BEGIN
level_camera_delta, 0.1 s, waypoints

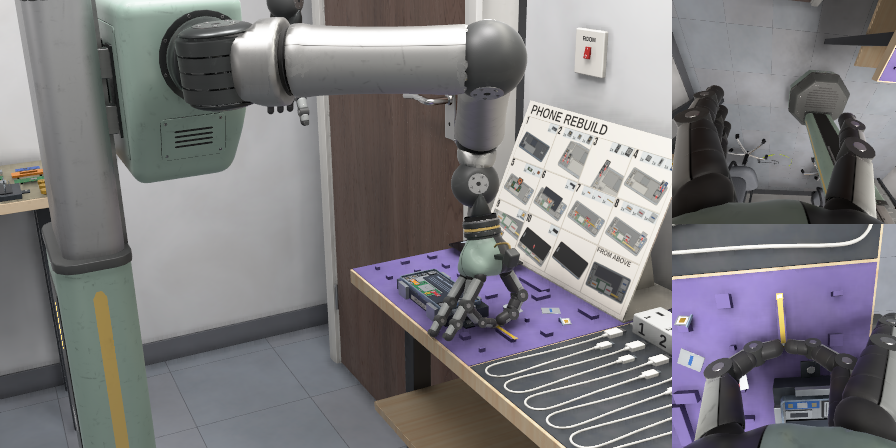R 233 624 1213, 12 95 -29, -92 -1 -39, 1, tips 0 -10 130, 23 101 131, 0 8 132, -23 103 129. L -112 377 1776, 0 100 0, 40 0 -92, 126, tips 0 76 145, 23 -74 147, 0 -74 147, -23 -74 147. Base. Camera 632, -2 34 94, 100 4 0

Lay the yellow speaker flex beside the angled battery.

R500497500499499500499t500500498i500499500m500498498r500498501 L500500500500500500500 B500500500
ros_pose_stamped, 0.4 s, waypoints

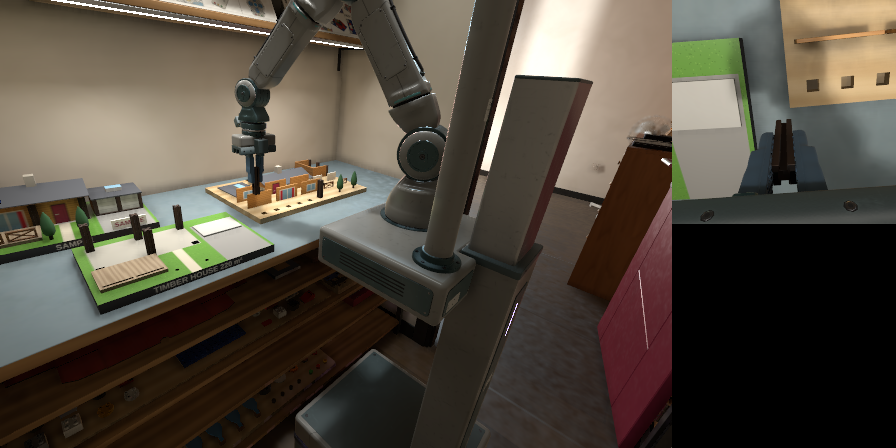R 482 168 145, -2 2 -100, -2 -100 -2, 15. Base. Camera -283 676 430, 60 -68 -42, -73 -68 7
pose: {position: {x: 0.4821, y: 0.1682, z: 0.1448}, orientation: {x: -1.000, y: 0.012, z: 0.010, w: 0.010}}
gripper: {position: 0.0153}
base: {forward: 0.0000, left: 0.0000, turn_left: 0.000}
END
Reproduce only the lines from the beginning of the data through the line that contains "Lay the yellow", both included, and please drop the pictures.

level_camera_delta, 0.1 s, waypoints

R 233 624 1213, 12 95 -29, -92 -1 -39, 1, tips 0 -10 130, 23 101 131, 0 8 132, -23 103 129. L -112 377 1776, 0 100 0, 40 0 -92, 126, tips 0 76 145, 23 -74 147, 0 -74 147, -23 -74 147. Base. Camera 632, -2 34 94, 100 4 0

Lay the yellow speaker flex beside the angled battery.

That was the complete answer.